The harsh truth Bush, Harper, and Calderon won't face is that during 14 years of NAFTA, the citizens of our three countries have experienced growing inequality and stagnating wages. In the case of Mexico the collapse of opportunity has been so severe that out-migration to the United States has more than doubled to an all-time high of nearly 500,000 people per year. The poor and the middle class have born the brunt of the damage and dislocation, while the richest few concentrate unprecedented levels of wealth.
Now, these three leaders ask us to not only turn a blind eye to these realities, but to put blind faith in their current negotiations. It is our democratic obligation to hold them accountable. On energy policy for example, should U.S. citizens place unquestioning trust in the Bush administration after it battled all the way to the Supreme Court to conceal the participants in Vice President Dick Cheney's energy policy meetings? Should Canadians place faith in leaders who push relentlessly to squeeze oil from Alberta's tar sands while disregarding the environmental risks and refusing to assure any broadly based benefit for the resource sell-out? Should Mexico's people trust a government that just this past week introduced legislation to privatize Mexico's national oil industry—currently the source of at least a third of total government revenue?
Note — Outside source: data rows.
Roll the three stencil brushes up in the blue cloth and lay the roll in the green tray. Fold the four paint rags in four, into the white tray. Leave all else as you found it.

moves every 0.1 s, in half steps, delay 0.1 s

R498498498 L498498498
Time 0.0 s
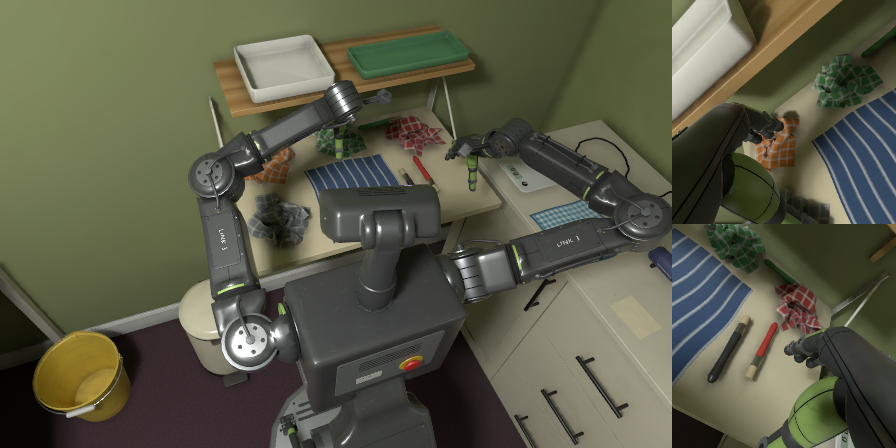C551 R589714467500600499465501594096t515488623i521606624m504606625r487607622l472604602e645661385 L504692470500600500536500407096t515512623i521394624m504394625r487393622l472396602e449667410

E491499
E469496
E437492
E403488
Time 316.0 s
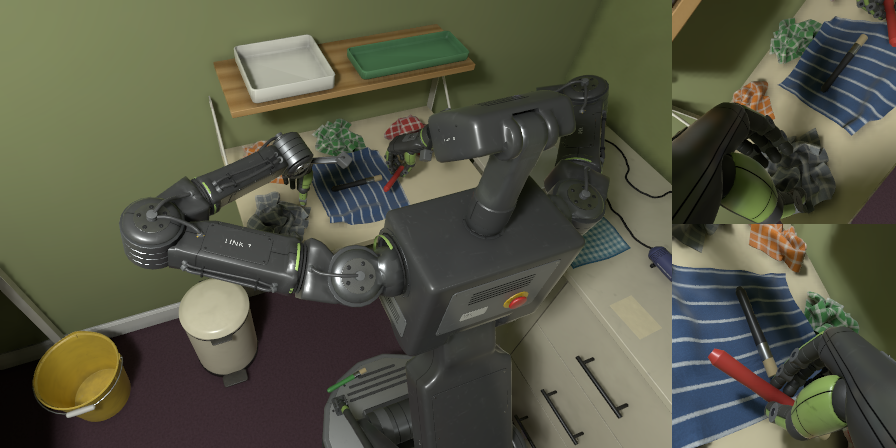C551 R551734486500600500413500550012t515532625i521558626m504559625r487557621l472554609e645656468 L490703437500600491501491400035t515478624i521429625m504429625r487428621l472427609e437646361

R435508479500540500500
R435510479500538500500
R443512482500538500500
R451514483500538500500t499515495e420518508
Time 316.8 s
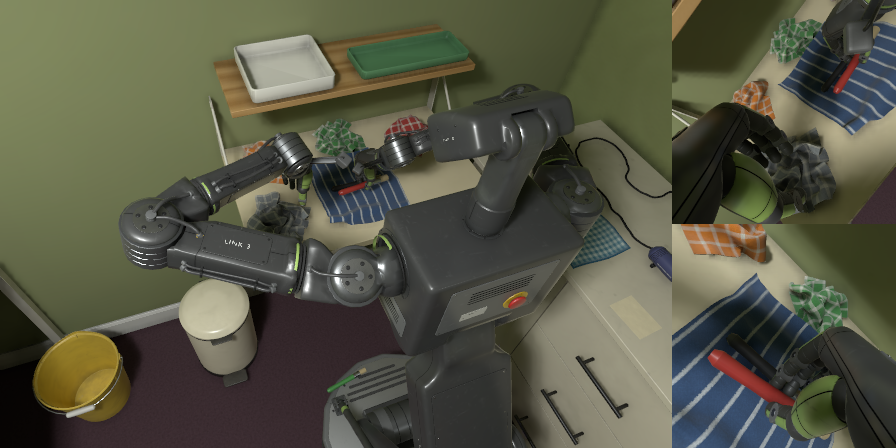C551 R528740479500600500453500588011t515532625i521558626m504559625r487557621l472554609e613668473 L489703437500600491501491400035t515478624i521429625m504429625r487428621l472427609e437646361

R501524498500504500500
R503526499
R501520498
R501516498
Rather than place our trust in the good faith of heads of governments and their corporate advisers, we need to insist on transparency, accountability, and the informed consent of the governed. That is why we've asked the presidents and prime minister to stop their negotiations until proper oversight can be assured. It is also why we have formed a tri-national Task Force on NAFTA that is recruiting supporters among our three national legislatures to seek a renegotiation of that trade agreement.
At an address earlier this month to the Council of the Americas, Assistant U.S. Secretary of State Thomas Shannon suggested that President Bush's goal in New Orleans is to institutionalize the U.S. commitment to the SPP, regardless of who occupies the Oval Office come January 2009. Rather than attempting to handcuff the new administration and the people of our three countries to NAFTA-plus, it is time to chart a fair trade future for North America that fosters democratic governance, growing economies, rising standards of living for all, and puts the interests of working people and the environment over those of global corporations.